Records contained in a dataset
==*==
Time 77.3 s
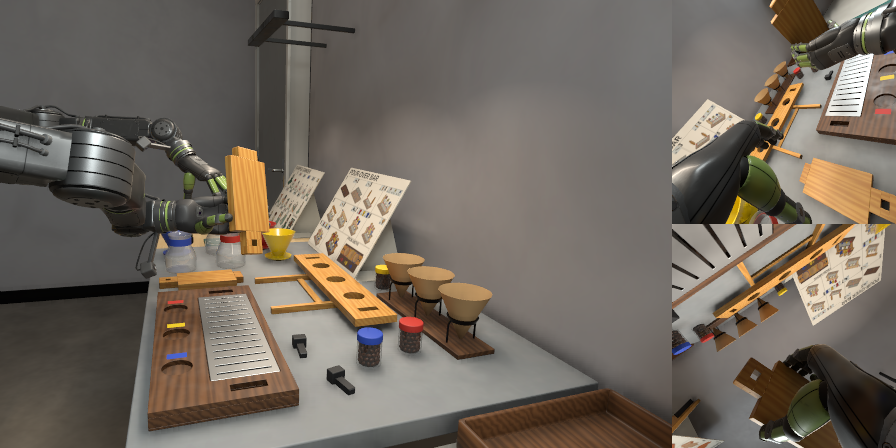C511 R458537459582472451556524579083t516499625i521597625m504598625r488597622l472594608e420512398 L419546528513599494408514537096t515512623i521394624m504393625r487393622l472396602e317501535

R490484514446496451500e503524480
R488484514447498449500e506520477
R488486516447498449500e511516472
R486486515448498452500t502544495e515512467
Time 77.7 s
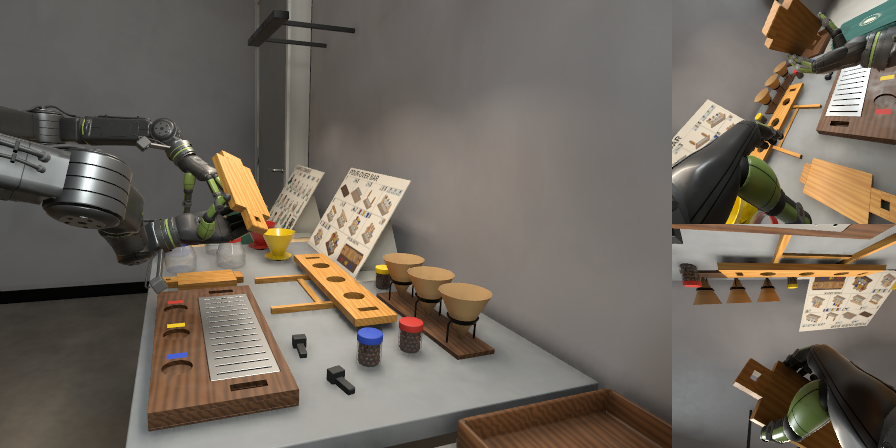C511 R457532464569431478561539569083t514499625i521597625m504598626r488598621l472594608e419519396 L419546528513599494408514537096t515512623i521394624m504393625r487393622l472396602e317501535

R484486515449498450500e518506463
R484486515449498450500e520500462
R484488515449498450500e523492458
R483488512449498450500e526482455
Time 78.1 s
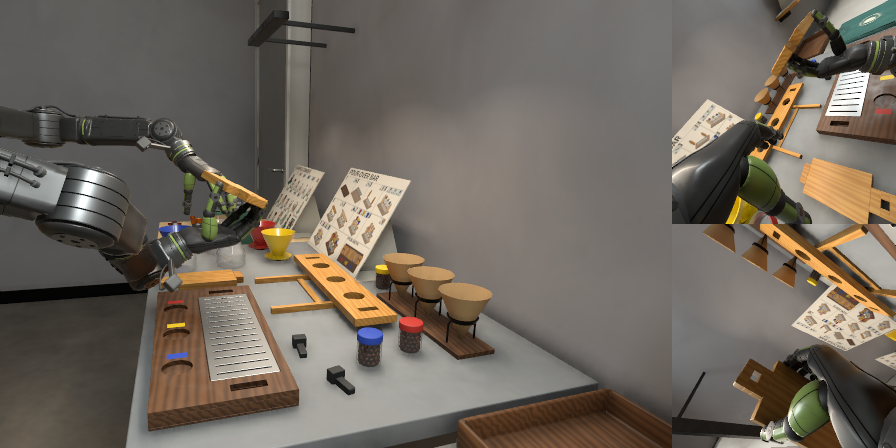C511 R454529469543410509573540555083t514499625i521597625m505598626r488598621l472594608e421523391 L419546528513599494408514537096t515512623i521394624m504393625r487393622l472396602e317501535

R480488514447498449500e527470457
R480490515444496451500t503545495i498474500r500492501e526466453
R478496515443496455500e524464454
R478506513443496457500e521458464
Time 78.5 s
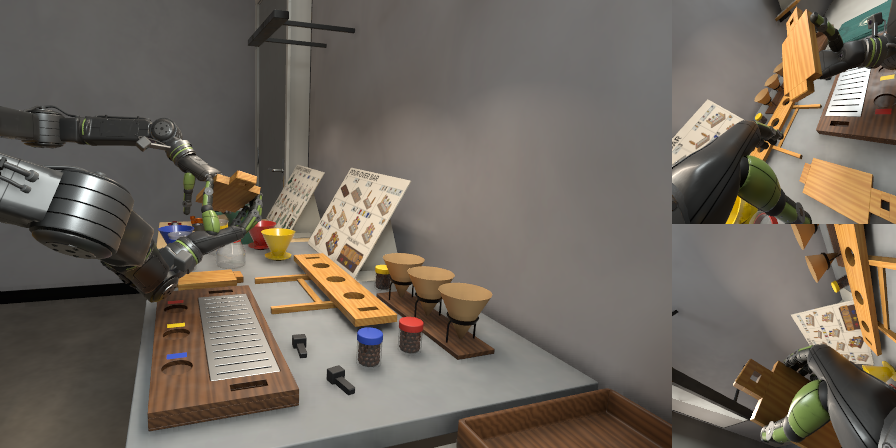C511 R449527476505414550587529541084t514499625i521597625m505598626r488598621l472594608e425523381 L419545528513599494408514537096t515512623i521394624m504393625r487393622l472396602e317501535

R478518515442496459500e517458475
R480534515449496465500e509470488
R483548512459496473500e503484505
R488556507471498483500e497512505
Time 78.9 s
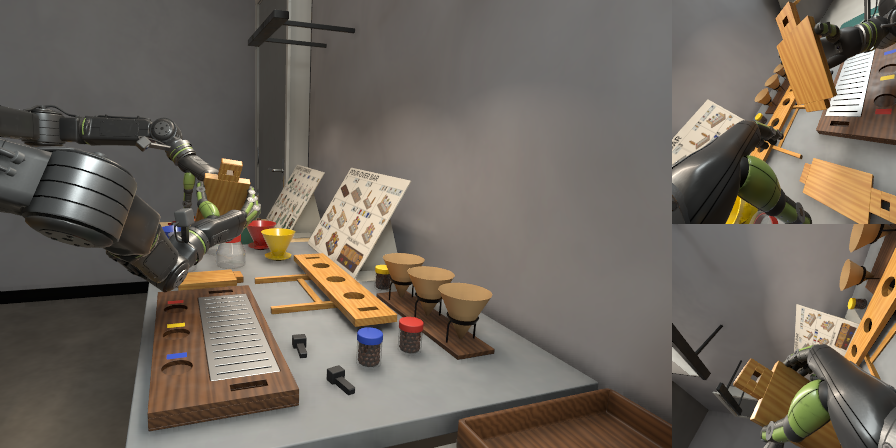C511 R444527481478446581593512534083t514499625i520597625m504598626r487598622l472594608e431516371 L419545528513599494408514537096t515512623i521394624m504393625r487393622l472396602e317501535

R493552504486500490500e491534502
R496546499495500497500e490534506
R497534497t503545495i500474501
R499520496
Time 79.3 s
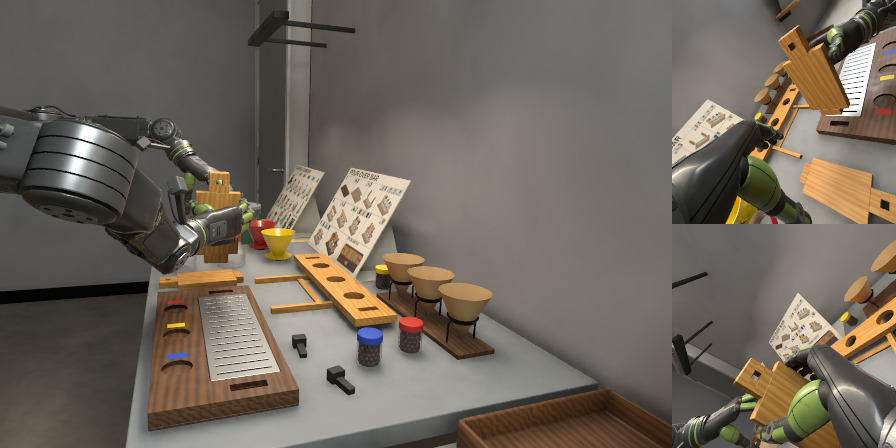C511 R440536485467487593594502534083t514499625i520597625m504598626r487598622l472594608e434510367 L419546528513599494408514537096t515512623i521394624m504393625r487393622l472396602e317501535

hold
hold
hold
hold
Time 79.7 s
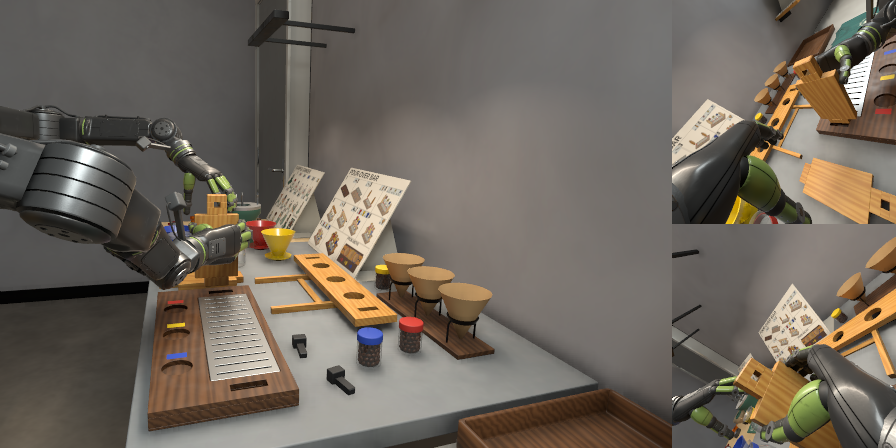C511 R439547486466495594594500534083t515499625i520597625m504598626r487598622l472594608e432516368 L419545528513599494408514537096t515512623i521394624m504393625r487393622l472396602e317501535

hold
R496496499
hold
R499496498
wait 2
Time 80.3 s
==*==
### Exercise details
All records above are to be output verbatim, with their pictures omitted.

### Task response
Time 77.3 s
C511 R458537459582472451556524579083t516499625i521597625m504598625r488597622l472594608e420512398 L419546528513599494408514537096t515512623i521394624m504393625r487393622l472396602e317501535

R490484514446496451500e503524480
R488484514447498449500e506520477
R488486516447498449500e511516472
R486486515448498452500t502544495e515512467
Time 77.7 s
C511 R457532464569431478561539569083t514499625i521597625m504598626r488598621l472594608e419519396 L419546528513599494408514537096t515512623i521394624m504393625r487393622l472396602e317501535

R484486515449498450500e518506463
R484486515449498450500e520500462
R484488515449498450500e523492458
R483488512449498450500e526482455
Time 78.1 s
C511 R454529469543410509573540555083t514499625i521597625m505598626r488598621l472594608e421523391 L419546528513599494408514537096t515512623i521394624m504393625r487393622l472396602e317501535

R480488514447498449500e527470457
R480490515444496451500t503545495i498474500r500492501e526466453
R478496515443496455500e524464454
R478506513443496457500e521458464
Time 78.5 s
C511 R449527476505414550587529541084t514499625i521597625m505598626r488598621l472594608e425523381 L419545528513599494408514537096t515512623i521394624m504393625r487393622l472396602e317501535

R478518515442496459500e517458475
R480534515449496465500e509470488
R483548512459496473500e503484505
R488556507471498483500e497512505
Time 78.9 s
C511 R444527481478446581593512534083t514499625i520597625m504598626r487598622l472594608e431516371 L419545528513599494408514537096t515512623i521394624m504393625r487393622l472396602e317501535

R493552504486500490500e491534502
R496546499495500497500e490534506
R497534497t503545495i500474501
R499520496
Time 79.3 s
C511 R440536485467487593594502534083t514499625i520597625m504598626r487598622l472594608e434510367 L419546528513599494408514537096t515512623i521394624m504393625r487393622l472396602e317501535

hold
hold
hold
hold
Time 79.7 s
C511 R439547486466495594594500534083t515499625i520597625m504598626r487598622l472594608e432516368 L419545528513599494408514537096t515512623i521394624m504393625r487393622l472396602e317501535

hold
R496496499
hold
R499496498
wait 2
Time 80.3 s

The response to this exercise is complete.